An open-ended mutual fund allows you to enter and exit the fund anytime. It is the one where units are available for subscription or repurchase continuously, according to the Securities and Exchange Board of India (SEBI). This is done at Net Asset Value (NAV) daily. There are no limitations on the number of units they can issue. This investment structure is the most common form in India and does not have any maturities or lock-in period. They are not traded on stock exchanges. Now that you know what is open-ended funds, below are a few features that make them popular among investors. Having a clear idea beforehand will help you make an informed choice.
This is one of the key features of open-ended mutual funds. Investment and redemption are allowed at any time. It is done as per the NAV on the day of redeeming and ensures maximum liquidity.

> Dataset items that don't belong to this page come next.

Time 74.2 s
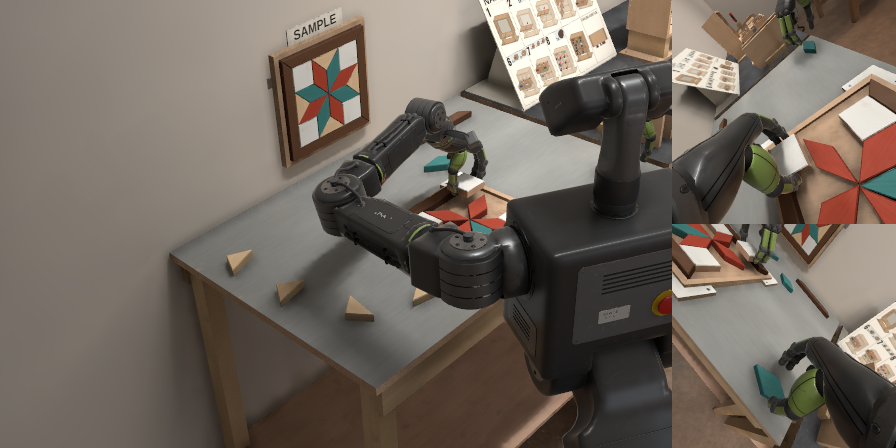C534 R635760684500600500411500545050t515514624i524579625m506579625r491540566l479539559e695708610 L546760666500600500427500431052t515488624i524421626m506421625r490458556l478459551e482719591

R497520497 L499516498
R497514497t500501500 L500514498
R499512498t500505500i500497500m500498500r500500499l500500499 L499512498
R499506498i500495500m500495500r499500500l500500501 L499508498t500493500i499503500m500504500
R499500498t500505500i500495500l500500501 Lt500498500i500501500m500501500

This is unlike close-ended funds where liquidity is available only after the lock-in period is over or at fund maturity. But ELSS, children’s funds or retirement funds usually come with a lock-in period of 3 years. So, know that these units cannot be liquified.

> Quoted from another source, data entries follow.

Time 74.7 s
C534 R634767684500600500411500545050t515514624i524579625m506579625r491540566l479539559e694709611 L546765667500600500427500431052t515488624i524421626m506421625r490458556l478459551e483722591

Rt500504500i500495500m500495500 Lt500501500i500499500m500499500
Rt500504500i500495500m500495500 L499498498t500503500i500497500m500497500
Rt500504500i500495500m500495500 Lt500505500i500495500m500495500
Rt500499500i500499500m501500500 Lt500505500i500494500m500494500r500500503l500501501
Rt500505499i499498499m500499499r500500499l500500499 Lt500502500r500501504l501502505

You can pick from SWPs, SIPs and systematic transfer plans. These are allowed for both withdrawal and investment purposes. You can invest a pre-specified amount in the scheme on a periodic basis. It helps to build a significant corpus right from the start. This is also quite helpful for salaried individuals who do not have a big investable amount.

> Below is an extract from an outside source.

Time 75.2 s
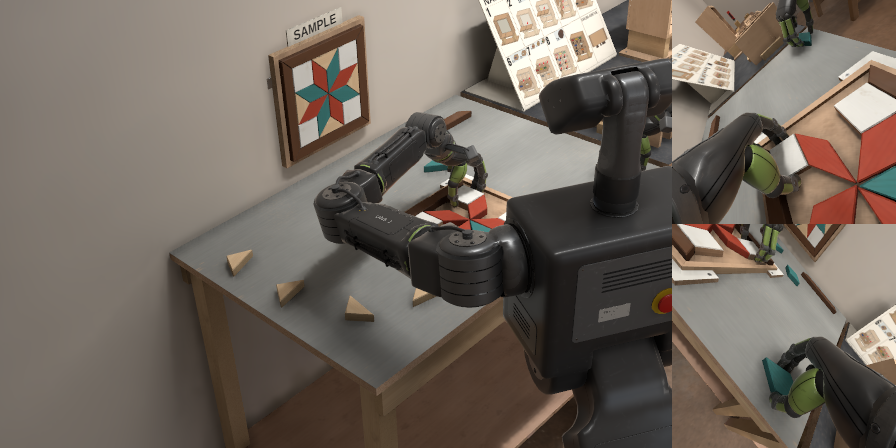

A mutual fund manager takes care of your open-ended scheme by deploying several strategies. They are managed to a wide range of investment objectives and market segments. The transactions are also handled by an expert on your behalf. They make all kinds of efforts to absorb the market volatility and bear the risks most of the time. The managers are highly experienced and have the knowledge, patience and expertise to make an investment decision that works well in your favour.
Investing in ELSS, an open-ended mutual fund, is eligible for a tax rebate of up to ₹1.5 lakhs on the invested amount. So now you can save up to ₹46,800 per annum. But make sure the ELSS funds fall under the 30% tax bracket.
Past Performance Tracking
An open-ended fund offers track records across different market movements. This historical data helps investors make an informed choice. You can avoid repeating a few past mistakes and make an informed choice. Don’t forget to compare the financial ratios with mutual fund schemes of the same category and understand where you stand. It will help to create strategies to improve the market returns on your open-ended funds.
Now that you have a clearer idea of what is open-ended fund, know that this is ideal for investors who are looking for liquid investment options and have an appetite to take market risks and cash-flow risks for better and higher returns. It is also perfect for anyone who is looking for a short-term horizon. Try to meet the standard eligibility criteria set by SEBI to qualify for an open-ended fund.